Twelve artists elected to Aosdána
Association honours new members in artforms such as writing, drama, dance and film
Choreographer Liz Roche: among those admitted to Aosdána’s circle of 250 artists due to vacancies arising in the last year. Photograph: Brenda Fitzsimons
The 12 newly elected members are Kevin Barry (literature), Gerard Byrne (visual art), Pat Collins (visual art), Jim Doherty (music), Margo Harkin (visual art), Martin Lynch (literature), Gina Moxley (literature), Valerie Mulvin (architecture), Mairead O’hEocha (visual art), Arthur Riordan (literature), Liz Roche (choreography) and Jennifer Walshe (music).
It brings the Aosdána membership to 249. There was a tie for the last position. A postal ballot will decide the outcome.
Founded in 1981 Aosdána honours people who have made an outstanding contribution to the creative arts in Ireland. Membership is limited to 250 living artists working in architecture, choreography, music, literature and visual art. The cnuas, a €17,000 annual stipend, is paid to members in need.
In the past year, 13 Aosdána members died, including Micky Donnelly, Ciaran Carson, Ulick O’Connor, Tom MacIntyre, Sonja Landweer, Veronica Bolay, Joe Steve Ó Neachtain, Janet Mullarney, Tim Robinson, Michael Cullen, Eric Sweeney, Eugene McCabe and, most recently, Derek Mahon.
Living in Co Sligo, Kevin Barry is best known as the author of Night Boat to Tangier, Beatlebone and City of Bohane. Playwright Gina Moxley has written 18 plays over 30 years, including her recent The Patient Gloria staged at the Abbey Theatre.
Arthur Riordan has been both actor and playwright for over three decades, particularly in conjunction with the Rough Magic Theatre company which staged his Improbable Frequency, for instance. Gerard Byrne works in film and photography with a catalogue spanning 25 years. He represented Ireland at the 52nd Venice Biennale and currently holds a professorship at the art academy of the Staedelschule in Frankfurt.
Pat Collins has made over 30 films including his Oscar-nominated Songs of Granite (2017), a portrait of Joe Heaney. Other portrait films include A Private World (2004), about John McGahern and Tim Robinson: Connemara (2011).

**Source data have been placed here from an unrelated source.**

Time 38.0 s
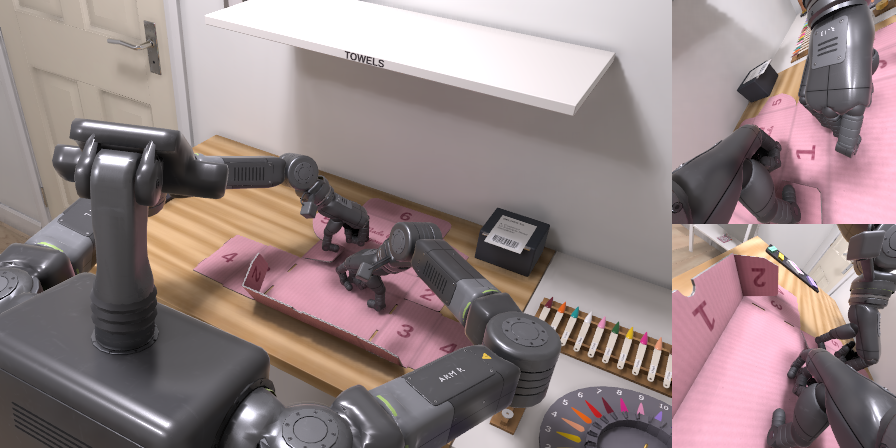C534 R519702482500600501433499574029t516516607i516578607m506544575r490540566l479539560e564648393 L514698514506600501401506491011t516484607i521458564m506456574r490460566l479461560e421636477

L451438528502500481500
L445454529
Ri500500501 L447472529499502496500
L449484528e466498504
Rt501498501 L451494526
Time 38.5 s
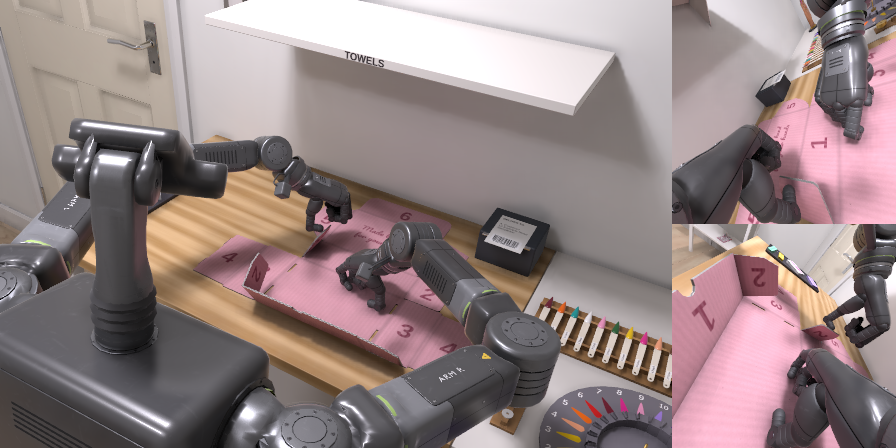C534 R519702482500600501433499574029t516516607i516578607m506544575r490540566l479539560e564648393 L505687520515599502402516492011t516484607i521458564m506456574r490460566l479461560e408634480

Jim Doherty is one of Ireland’s most highly regarded jazz musicians and has been active since the early 1960s in trios, quartets and big bands. Margo Harkin is a film-maker based in Derry and was involved with the Field Day Theatre Company there from its beginning in 1980. Over a 12-year period from 1998, she made Bloody Sunday – A Derry Diary.
Playwright and architect
Playwright Martin Lynch grew up in Belfast’s docks area and was at one stage resident playwright at the city’s Lyric Theatre. One of his more recent works was The Miami Showband Story (2019) ,co-written with Marie Jones. He has written many plays in collaboration with communities.
Valerie Mulvin is a graduate of UCD school of architecture whose more recent work includes Blackrock Further Education Institute and Public Library, the Irish Architecture Foundation, the Trinity Long Room Hub and the James Ussher Library also in TCD.

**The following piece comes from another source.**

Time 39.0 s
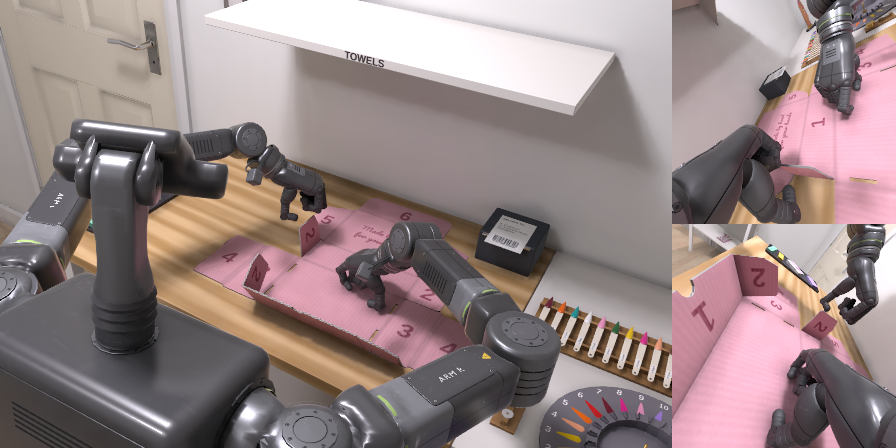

Painter Mairead O’hEocha studied fine art at Goldsmith’s London and at NCAD. Recent exhibitions include Shaping Ireland, Landscapes in Irish Art at the National Gallery of Ireland last year.
Choreographer Liz Roche is co-founder and artistic director of Dublin-based Liz Roche Company. It has produced and toured over 20 of her works throughout Ireland and internationally. She directed Embodied, a series of five choreographed female proclamations commissioned by An Post/GPO for their 2016 celebrations.
Composer Jennifer Walshe was born in Dublin and studied at the Royal Scottish Academy of Music and Drama and Northwestern University, Chicago. Her music has been performed all over the world. Currently she is professor at the Hochschule für Musik und Darstellende Kunst in Stuttgart.